Currently there are only a few hundred patients in clinical trials for CRISPR-based therapies; the IGI hopes its work will allow that number to ramp up ten-fold over the next decade.
After decades of research, Puck and UCSF Pediatrics Professor Mort Cowan, M.D., successfully treated 14 children with ART-SCID, known colloquially as Bubble Baby Disease, by inserting a corrected version of the Artemis gene into the children’s own bone marrow stem cells using a delivery system known as a lentivirus. A CRISPR-based version of this treatment could more precisely target where the gene copies go, avoiding possible toxicity from lentiviral interference with genes near sites of insertion in the genome.
Both ART-SCID and HLH have extensive patient registries to facilitate enrollment in future clinical trials. Since both are diseases of blood-forming bone marrow stem cells that renew the immune system throughout the life span, targeting these cells can bypass challenges in delivering CRISPR molecules to tissues in other disorders.
“We know how to deliver the CRISPR molecules into the cells to fix them,” Cowan said. “We also know how to reach patients, because there is an existing registry and network of expert physicians. By focusing on ART-SCID and HLH first, we aim to create a roadmap through pre-clinical and clinical development and lead the way for other indications, whether they are rare or not.”

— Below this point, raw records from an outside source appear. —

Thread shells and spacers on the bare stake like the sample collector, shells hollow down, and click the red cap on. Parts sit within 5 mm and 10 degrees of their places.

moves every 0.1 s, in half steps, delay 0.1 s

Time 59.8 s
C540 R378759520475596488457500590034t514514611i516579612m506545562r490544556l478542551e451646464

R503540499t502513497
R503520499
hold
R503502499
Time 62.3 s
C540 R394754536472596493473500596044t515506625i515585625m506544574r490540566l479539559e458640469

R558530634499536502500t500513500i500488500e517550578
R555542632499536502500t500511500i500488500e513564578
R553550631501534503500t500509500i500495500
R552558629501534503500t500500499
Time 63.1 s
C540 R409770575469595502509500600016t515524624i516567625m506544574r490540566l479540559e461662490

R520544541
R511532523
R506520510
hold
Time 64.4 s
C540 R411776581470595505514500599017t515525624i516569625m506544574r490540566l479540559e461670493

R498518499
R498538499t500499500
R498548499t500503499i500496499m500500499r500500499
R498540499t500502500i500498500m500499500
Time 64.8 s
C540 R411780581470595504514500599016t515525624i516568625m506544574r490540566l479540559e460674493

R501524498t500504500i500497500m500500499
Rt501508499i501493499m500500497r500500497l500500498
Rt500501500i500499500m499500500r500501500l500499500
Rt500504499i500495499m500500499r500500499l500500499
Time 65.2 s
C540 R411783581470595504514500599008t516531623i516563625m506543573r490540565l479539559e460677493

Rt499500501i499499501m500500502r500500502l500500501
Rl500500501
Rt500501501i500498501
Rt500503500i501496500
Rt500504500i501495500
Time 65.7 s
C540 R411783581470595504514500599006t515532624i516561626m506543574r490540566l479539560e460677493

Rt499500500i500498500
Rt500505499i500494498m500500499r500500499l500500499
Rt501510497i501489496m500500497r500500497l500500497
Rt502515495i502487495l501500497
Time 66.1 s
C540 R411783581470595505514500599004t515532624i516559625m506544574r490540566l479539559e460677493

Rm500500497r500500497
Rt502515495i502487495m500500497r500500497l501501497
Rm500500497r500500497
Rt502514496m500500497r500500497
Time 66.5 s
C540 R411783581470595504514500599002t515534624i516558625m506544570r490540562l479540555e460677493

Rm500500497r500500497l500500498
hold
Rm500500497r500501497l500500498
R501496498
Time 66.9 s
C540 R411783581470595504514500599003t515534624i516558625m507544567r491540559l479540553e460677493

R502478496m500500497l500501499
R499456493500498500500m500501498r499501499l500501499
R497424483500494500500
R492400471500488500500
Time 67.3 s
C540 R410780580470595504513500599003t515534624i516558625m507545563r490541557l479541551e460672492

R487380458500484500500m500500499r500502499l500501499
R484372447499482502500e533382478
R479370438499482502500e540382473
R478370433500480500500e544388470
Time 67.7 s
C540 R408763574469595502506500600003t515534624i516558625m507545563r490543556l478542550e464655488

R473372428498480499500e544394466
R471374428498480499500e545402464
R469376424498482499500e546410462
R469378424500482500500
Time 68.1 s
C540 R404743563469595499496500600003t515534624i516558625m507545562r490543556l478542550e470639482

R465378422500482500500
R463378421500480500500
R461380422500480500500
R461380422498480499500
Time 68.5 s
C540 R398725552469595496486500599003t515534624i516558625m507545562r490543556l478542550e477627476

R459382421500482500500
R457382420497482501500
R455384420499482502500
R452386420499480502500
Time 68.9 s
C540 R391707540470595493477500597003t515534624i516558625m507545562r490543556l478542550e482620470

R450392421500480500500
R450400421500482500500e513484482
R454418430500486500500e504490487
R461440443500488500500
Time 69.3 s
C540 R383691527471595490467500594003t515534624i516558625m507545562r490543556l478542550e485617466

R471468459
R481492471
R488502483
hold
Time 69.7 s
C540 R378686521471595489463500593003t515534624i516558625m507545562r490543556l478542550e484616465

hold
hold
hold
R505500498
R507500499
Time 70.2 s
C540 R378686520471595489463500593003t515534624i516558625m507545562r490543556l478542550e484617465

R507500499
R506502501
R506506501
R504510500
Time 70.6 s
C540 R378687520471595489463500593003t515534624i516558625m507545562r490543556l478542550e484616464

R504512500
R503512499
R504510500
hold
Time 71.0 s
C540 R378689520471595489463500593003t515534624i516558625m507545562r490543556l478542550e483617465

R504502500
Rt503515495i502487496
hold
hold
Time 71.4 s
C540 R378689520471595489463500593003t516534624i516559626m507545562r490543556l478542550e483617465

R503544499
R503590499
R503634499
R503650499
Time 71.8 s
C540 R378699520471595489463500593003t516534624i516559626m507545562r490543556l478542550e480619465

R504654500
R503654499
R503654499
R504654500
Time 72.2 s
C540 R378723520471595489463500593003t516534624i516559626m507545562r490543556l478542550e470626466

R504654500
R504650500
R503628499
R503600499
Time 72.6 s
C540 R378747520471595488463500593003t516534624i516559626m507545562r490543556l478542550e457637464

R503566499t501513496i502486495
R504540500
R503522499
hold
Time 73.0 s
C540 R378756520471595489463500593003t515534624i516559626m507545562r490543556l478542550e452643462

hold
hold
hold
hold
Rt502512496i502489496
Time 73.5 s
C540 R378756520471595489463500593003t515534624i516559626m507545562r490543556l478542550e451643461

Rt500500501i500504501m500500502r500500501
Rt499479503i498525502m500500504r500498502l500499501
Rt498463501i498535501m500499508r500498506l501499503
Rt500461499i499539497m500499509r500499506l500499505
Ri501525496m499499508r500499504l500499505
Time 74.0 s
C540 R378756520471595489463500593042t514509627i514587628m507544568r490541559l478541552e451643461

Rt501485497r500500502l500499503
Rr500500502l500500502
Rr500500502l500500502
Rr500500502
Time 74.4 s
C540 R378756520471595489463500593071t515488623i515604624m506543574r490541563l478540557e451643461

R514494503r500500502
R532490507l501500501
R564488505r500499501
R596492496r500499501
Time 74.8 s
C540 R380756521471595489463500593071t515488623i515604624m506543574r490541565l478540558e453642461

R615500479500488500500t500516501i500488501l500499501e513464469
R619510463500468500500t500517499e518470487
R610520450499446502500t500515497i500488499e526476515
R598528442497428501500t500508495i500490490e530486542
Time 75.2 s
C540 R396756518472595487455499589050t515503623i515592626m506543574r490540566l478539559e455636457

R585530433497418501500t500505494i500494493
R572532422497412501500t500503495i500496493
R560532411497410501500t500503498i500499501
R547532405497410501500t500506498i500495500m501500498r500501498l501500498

The IGI team includes UCSF physician-scientists Matthew Kan, M.D., Ph.D., Puck and Cowan focusing on ART-SCID; and David Nguyen, M.D., Ph.D., Michelle Hermiston, M.D., Ph.D. and Bryan Shy, M.D., Ph.D., focusing on HLH. Petros Giannikopoulos, M.D., director of IGI’s Clinical Laboratory, will be the center’s diagnostic and analytical lead. Donald Kohn, M.D., of UCLA will be involved in translating the gene editing approaches developed at UCSF and UC Berkeley to clinical cell manufacturing in the UCLA Human Gene and Cell Therapy Facility.
Cowan, Kan, Kohn, Puck and Urnov are recipients of grants from the California Institute of Regenerative Medicine, CIRM, which have enabled them to reach the current stage of their work with the Beacon center.